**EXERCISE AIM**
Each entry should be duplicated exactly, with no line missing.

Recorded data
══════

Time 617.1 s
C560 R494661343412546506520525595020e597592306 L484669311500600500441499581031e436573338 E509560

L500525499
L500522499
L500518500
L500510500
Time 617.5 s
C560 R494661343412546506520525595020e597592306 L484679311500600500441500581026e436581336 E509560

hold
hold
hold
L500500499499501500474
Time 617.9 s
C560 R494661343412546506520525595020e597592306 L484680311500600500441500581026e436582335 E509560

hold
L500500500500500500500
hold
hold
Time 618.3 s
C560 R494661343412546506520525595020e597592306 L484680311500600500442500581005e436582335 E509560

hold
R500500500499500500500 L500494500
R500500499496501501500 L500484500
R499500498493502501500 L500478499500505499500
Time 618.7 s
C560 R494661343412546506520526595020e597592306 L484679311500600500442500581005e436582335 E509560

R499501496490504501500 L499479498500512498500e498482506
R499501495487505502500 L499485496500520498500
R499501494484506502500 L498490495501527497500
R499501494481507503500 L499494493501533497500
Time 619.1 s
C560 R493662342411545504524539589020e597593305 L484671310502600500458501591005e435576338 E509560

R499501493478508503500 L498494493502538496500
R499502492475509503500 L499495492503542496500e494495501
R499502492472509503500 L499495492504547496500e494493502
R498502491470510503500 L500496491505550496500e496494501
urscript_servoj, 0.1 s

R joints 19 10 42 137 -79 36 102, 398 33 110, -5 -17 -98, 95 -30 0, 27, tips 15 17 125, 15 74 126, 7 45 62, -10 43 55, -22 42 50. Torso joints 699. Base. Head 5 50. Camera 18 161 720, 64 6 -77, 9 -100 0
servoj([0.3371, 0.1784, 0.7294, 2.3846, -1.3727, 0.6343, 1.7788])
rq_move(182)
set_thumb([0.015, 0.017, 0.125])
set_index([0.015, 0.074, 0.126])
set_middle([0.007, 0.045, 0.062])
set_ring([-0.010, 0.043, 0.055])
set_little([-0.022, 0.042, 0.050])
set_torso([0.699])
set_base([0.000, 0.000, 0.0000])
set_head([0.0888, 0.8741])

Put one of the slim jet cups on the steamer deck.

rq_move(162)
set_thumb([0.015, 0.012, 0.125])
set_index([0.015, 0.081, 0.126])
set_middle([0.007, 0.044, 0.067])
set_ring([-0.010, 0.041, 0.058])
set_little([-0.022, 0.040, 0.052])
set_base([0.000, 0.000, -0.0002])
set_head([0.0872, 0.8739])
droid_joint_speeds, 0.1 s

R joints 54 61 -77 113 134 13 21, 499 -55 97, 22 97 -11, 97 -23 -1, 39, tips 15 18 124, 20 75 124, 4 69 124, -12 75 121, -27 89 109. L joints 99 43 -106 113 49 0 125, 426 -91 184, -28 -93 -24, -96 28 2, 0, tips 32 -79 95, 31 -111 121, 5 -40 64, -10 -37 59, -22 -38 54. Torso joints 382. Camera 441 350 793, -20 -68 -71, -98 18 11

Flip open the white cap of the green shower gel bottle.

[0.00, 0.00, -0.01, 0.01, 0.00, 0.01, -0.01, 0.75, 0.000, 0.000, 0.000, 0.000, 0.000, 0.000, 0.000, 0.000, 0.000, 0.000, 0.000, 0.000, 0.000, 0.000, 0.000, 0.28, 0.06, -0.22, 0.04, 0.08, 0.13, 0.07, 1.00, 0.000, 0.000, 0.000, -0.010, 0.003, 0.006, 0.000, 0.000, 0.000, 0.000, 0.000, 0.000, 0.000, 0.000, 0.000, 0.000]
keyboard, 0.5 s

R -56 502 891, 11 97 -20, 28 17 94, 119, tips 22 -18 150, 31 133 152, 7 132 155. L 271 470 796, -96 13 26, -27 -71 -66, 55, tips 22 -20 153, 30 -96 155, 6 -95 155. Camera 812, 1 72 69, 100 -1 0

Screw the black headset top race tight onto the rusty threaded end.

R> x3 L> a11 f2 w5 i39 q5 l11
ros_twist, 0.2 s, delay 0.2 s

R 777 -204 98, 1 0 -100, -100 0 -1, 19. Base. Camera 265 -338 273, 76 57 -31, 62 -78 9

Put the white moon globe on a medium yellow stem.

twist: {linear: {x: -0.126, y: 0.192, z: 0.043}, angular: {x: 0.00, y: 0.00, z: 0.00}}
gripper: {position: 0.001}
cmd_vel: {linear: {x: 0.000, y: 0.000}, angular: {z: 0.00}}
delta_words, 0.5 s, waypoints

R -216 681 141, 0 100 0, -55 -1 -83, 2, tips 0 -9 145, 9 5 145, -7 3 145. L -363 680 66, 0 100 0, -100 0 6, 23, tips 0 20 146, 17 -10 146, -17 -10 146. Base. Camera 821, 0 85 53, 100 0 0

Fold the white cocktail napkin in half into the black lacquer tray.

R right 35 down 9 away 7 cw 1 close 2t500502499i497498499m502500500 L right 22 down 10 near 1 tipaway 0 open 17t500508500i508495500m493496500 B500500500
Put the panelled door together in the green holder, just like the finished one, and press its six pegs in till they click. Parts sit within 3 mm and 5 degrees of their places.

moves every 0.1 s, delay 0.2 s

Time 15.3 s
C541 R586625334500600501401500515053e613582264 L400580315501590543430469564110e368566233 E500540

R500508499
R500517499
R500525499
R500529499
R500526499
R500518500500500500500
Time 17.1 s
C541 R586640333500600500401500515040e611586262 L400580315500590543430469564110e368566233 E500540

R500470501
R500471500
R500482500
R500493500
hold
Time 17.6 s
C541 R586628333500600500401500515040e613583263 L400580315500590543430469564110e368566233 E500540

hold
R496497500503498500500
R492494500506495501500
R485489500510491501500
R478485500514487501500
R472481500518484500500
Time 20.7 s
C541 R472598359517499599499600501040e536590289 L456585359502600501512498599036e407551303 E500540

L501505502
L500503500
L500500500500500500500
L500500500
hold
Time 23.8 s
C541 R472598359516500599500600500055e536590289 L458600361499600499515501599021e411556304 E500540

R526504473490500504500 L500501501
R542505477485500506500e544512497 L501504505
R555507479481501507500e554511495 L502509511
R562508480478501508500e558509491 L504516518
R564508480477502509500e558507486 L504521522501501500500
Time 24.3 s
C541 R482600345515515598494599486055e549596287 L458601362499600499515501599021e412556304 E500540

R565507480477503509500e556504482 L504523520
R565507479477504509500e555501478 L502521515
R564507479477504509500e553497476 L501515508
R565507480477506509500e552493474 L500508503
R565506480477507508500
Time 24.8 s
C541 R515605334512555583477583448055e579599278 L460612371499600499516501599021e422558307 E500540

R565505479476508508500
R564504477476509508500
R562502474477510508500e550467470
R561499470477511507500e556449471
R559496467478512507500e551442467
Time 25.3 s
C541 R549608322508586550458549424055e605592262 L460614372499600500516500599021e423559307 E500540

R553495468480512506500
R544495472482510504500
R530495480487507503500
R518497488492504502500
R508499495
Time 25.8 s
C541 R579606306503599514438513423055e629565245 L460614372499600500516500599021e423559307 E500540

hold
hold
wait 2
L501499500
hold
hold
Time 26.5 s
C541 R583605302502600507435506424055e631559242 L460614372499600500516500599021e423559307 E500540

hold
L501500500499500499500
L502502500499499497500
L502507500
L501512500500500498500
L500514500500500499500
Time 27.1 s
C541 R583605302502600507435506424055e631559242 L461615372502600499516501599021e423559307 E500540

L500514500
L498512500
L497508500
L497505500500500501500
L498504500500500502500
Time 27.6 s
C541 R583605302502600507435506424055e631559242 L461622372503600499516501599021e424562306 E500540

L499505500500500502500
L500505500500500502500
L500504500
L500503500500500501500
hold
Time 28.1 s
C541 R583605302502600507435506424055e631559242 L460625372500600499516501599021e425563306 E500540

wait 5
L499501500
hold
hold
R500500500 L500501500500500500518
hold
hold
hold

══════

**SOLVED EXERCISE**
Time 617.1 s
C560 R494661343412546506520525595020e597592306 L484669311500600500441499581031e436573338 E509560

L500525499
L500522499
L500518500
L500510500
Time 617.5 s
C560 R494661343412546506520525595020e597592306 L484679311500600500441500581026e436581336 E509560

hold
hold
hold
L500500499499501500474
Time 617.9 s
C560 R494661343412546506520525595020e597592306 L484680311500600500441500581026e436582335 E509560

hold
L500500500500500500500
hold
hold
Time 618.3 s
C560 R494661343412546506520525595020e597592306 L484680311500600500442500581005e436582335 E509560

hold
R500500500499500500500 L500494500
R500500499496501501500 L500484500
R499500498493502501500 L500478499500505499500
Time 618.7 s
C560 R494661343412546506520526595020e597592306 L484679311500600500442500581005e436582335 E509560

R499501496490504501500 L499479498500512498500e498482506
R499501495487505502500 L499485496500520498500
R499501494484506502500 L498490495501527497500
R499501494481507503500 L499494493501533497500
Time 619.1 s
C560 R493662342411545504524539589020e597593305 L484671310502600500458501591005e435576338 E509560

R499501493478508503500 L498494493502538496500
R499502492475509503500 L499495492503542496500e494495501
R499502492472509503500 L499495492504547496500e494493502
R498502491470510503500 L500496491505550496500e496494501
urscript_servoj, 0.1 s

R joints 19 10 42 137 -79 36 102, 398 33 110, -5 -17 -98, 95 -30 0, 27, tips 15 17 125, 15 74 126, 7 45 62, -10 43 55, -22 42 50. Torso joints 699. Base. Head 5 50. Camera 18 161 720, 64 6 -77, 9 -100 0
servoj([0.3371, 0.1784, 0.7294, 2.3846, -1.3727, 0.6343, 1.7788])
rq_move(182)
set_thumb([0.015, 0.017, 0.125])
set_index([0.015, 0.074, 0.126])
set_middle([0.007, 0.045, 0.062])
set_ring([-0.010, 0.043, 0.055])
set_little([-0.022, 0.042, 0.050])
set_torso([0.699])
set_base([0.000, 0.000, 0.0000])
set_head([0.0888, 0.8741])

Put one of the slim jet cups on the steamer deck.

rq_move(162)
set_thumb([0.015, 0.012, 0.125])
set_index([0.015, 0.081, 0.126])
set_middle([0.007, 0.044, 0.067])
set_ring([-0.010, 0.041, 0.058])
set_little([-0.022, 0.040, 0.052])
set_base([0.000, 0.000, -0.0002])
set_head([0.0872, 0.8739])
droid_joint_speeds, 0.1 s

R joints 54 61 -77 113 134 13 21, 499 -55 97, 22 97 -11, 97 -23 -1, 39, tips 15 18 124, 20 75 124, 4 69 124, -12 75 121, -27 89 109. L joints 99 43 -106 113 49 0 125, 426 -91 184, -28 -93 -24, -96 28 2, 0, tips 32 -79 95, 31 -111 121, 5 -40 64, -10 -37 59, -22 -38 54. Torso joints 382. Camera 441 350 793, -20 -68 -71, -98 18 11

Flip open the white cap of the green shower gel bottle.

[0.00, 0.00, -0.01, 0.01, 0.00, 0.01, -0.01, 0.75, 0.000, 0.000, 0.000, 0.000, 0.000, 0.000, 0.000, 0.000, 0.000, 0.000, 0.000, 0.000, 0.000, 0.000, 0.000, 0.28, 0.06, -0.22, 0.04, 0.08, 0.13, 0.07, 1.00, 0.000, 0.000, 0.000, -0.010, 0.003, 0.006, 0.000, 0.000, 0.000, 0.000, 0.000, 0.000, 0.000, 0.000, 0.000, 0.000]
keyboard, 0.5 s

R -56 502 891, 11 97 -20, 28 17 94, 119, tips 22 -18 150, 31 133 152, 7 132 155. L 271 470 796, -96 13 26, -27 -71 -66, 55, tips 22 -20 153, 30 -96 155, 6 -95 155. Camera 812, 1 72 69, 100 -1 0

Screw the black headset top race tight onto the rusty threaded end.

R> x3 L> a11 f2 w5 i39 q5 l11
ros_twist, 0.2 s, delay 0.2 s

R 777 -204 98, 1 0 -100, -100 0 -1, 19. Base. Camera 265 -338 273, 76 57 -31, 62 -78 9

Put the white moon globe on a medium yellow stem.

twist: {linear: {x: -0.126, y: 0.192, z: 0.043}, angular: {x: 0.00, y: 0.00, z: 0.00}}
gripper: {position: 0.001}
cmd_vel: {linear: {x: 0.000, y: 0.000}, angular: {z: 0.00}}
delta_words, 0.5 s, waypoints

R -216 681 141, 0 100 0, -55 -1 -83, 2, tips 0 -9 145, 9 5 145, -7 3 145. L -363 680 66, 0 100 0, -100 0 6, 23, tips 0 20 146, 17 -10 146, -17 -10 146. Base. Camera 821, 0 85 53, 100 0 0

Fold the white cocktail napkin in half into the black lacquer tray.

R right 35 down 9 away 7 cw 1 close 2t500502499i497498499m502500500 L right 22 down 10 near 1 tipaway 0 open 17t500508500i508495500m493496500 B500500500
Put the panelled door together in the green holder, just like the finished one, and press its six pegs in till they click. Parts sit within 3 mm and 5 degrees of their places.

moves every 0.1 s, delay 0.2 s

Time 15.3 s
C541 R586625334500600501401500515053e613582264 L400580315501590543430469564110e368566233 E500540

R500508499
R500517499
R500525499
R500529499
R500526499
R500518500500500500500
Time 17.1 s
C541 R586640333500600500401500515040e611586262 L400580315500590543430469564110e368566233 E500540

R500470501
R500471500
R500482500
R500493500
hold
Time 17.6 s
C541 R586628333500600500401500515040e613583263 L400580315500590543430469564110e368566233 E500540

hold
R496497500503498500500
R492494500506495501500
R485489500510491501500
R478485500514487501500
R472481500518484500500
Time 20.7 s
C541 R472598359517499599499600501040e536590289 L456585359502600501512498599036e407551303 E500540

L501505502
L500503500
L500500500500500500500
L500500500
hold
Time 23.8 s
C541 R472598359516500599500600500055e536590289 L458600361499600499515501599021e411556304 E500540

R526504473490500504500 L500501501
R542505477485500506500e544512497 L501504505
R555507479481501507500e554511495 L502509511
R562508480478501508500e558509491 L504516518
R564508480477502509500e558507486 L504521522501501500500
Time 24.3 s
C541 R482600345515515598494599486055e549596287 L458601362499600499515501599021e412556304 E500540

R565507480477503509500e556504482 L504523520
R565507479477504509500e555501478 L502521515
R564507479477504509500e553497476 L501515508
R565507480477506509500e552493474 L500508503
R565506480477507508500
Time 24.8 s
C541 R515605334512555583477583448055e579599278 L460612371499600499516501599021e422558307 E500540

R565505479476508508500
R564504477476509508500
R562502474477510508500e550467470
R561499470477511507500e556449471
R559496467478512507500e551442467
Time 25.3 s
C541 R549608322508586550458549424055e605592262 L460614372499600500516500599021e423559307 E500540

R553495468480512506500
R544495472482510504500
R530495480487507503500
R518497488492504502500
R508499495
Time 25.8 s
C541 R579606306503599514438513423055e629565245 L460614372499600500516500599021e423559307 E500540

hold
hold
wait 2
L501499500
hold
hold
Time 26.5 s
C541 R583605302502600507435506424055e631559242 L460614372499600500516500599021e423559307 E500540

hold
L501500500499500499500
L502502500499499497500
L502507500
L501512500500500498500
L500514500500500499500
Time 27.1 s
C541 R583605302502600507435506424055e631559242 L461615372502600499516501599021e423559307 E500540

L500514500
L498512500
L497508500
L497505500500500501500
L498504500500500502500
Time 27.6 s
C541 R583605302502600507435506424055e631559242 L461622372503600499516501599021e424562306 E500540

L499505500500500502500
L500505500500500502500
L500504500
L500503500500500501500
hold
Time 28.1 s
C541 R583605302502600507435506424055e631559242 L460625372500600499516501599021e425563306 E500540

wait 5
L499501500
hold
hold
R500500500 L500501500500500500518
hold
hold
hold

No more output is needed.